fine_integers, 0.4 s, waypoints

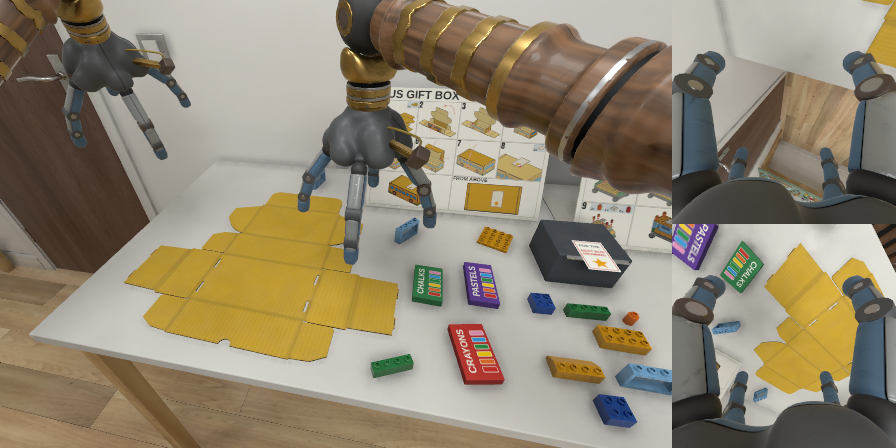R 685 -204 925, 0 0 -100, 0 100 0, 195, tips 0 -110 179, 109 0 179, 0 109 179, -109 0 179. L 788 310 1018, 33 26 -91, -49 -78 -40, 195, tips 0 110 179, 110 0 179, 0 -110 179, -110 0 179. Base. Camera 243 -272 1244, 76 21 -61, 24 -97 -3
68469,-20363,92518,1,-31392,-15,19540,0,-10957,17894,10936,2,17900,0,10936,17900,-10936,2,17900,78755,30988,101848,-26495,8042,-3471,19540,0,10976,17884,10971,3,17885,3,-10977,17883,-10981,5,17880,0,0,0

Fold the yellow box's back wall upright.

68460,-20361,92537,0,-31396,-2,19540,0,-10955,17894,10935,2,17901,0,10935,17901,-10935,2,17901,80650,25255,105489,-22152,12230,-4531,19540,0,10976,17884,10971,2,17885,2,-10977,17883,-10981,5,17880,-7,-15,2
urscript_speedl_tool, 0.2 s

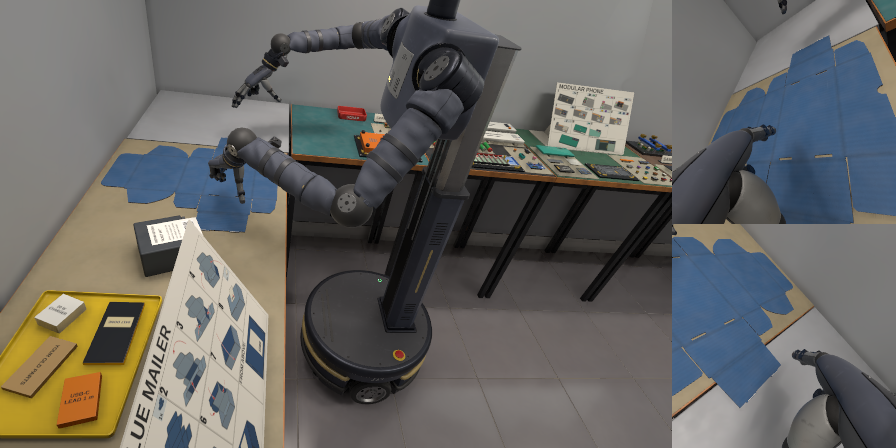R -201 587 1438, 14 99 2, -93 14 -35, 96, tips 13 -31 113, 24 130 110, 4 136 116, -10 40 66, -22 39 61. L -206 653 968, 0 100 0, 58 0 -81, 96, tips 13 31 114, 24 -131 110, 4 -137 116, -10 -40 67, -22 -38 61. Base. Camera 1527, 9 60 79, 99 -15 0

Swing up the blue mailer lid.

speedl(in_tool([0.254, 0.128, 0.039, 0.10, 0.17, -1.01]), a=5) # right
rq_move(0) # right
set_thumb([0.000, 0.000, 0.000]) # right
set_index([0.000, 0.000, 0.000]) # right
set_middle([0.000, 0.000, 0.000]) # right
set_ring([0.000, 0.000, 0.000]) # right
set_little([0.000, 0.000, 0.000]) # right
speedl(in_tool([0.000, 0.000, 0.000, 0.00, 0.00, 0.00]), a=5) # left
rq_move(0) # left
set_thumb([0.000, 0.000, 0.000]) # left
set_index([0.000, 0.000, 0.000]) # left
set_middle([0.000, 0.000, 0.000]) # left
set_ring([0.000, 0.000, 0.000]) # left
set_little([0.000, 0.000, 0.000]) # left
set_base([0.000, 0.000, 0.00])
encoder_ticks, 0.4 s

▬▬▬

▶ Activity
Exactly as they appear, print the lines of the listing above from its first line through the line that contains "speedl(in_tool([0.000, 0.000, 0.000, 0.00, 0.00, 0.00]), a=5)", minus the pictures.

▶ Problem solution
fine_integers, 0.4 s, waypoints

R 685 -204 925, 0 0 -100, 0 100 0, 195, tips 0 -110 179, 109 0 179, 0 109 179, -109 0 179. L 788 310 1018, 33 26 -91, -49 -78 -40, 195, tips 0 110 179, 110 0 179, 0 -110 179, -110 0 179. Base. Camera 243 -272 1244, 76 21 -61, 24 -97 -3
68469,-20363,92518,1,-31392,-15,19540,0,-10957,17894,10936,2,17900,0,10936,17900,-10936,2,17900,78755,30988,101848,-26495,8042,-3471,19540,0,10976,17884,10971,3,17885,3,-10977,17883,-10981,5,17880,0,0,0

Fold the yellow box's back wall upright.

68460,-20361,92537,0,-31396,-2,19540,0,-10955,17894,10935,2,17901,0,10935,17901,-10935,2,17901,80650,25255,105489,-22152,12230,-4531,19540,0,10976,17884,10971,2,17885,2,-10977,17883,-10981,5,17880,-7,-15,2
urscript_speedl_tool, 0.2 s

R -201 587 1438, 14 99 2, -93 14 -35, 96, tips 13 -31 113, 24 130 110, 4 136 116, -10 40 66, -22 39 61. L -206 653 968, 0 100 0, 58 0 -81, 96, tips 13 31 114, 24 -131 110, 4 -137 116, -10 -40 67, -22 -38 61. Base. Camera 1527, 9 60 79, 99 -15 0

Swing up the blue mailer lid.

speedl(in_tool([0.254, 0.128, 0.039, 0.10, 0.17, -1.01]), a=5) # right
rq_move(0) # right
set_thumb([0.000, 0.000, 0.000]) # right
set_index([0.000, 0.000, 0.000]) # right
set_middle([0.000, 0.000, 0.000]) # right
set_ring([0.000, 0.000, 0.000]) # right
set_little([0.000, 0.000, 0.000]) # right
speedl(in_tool([0.000, 0.000, 0.000, 0.00, 0.00, 0.00]), a=5) # left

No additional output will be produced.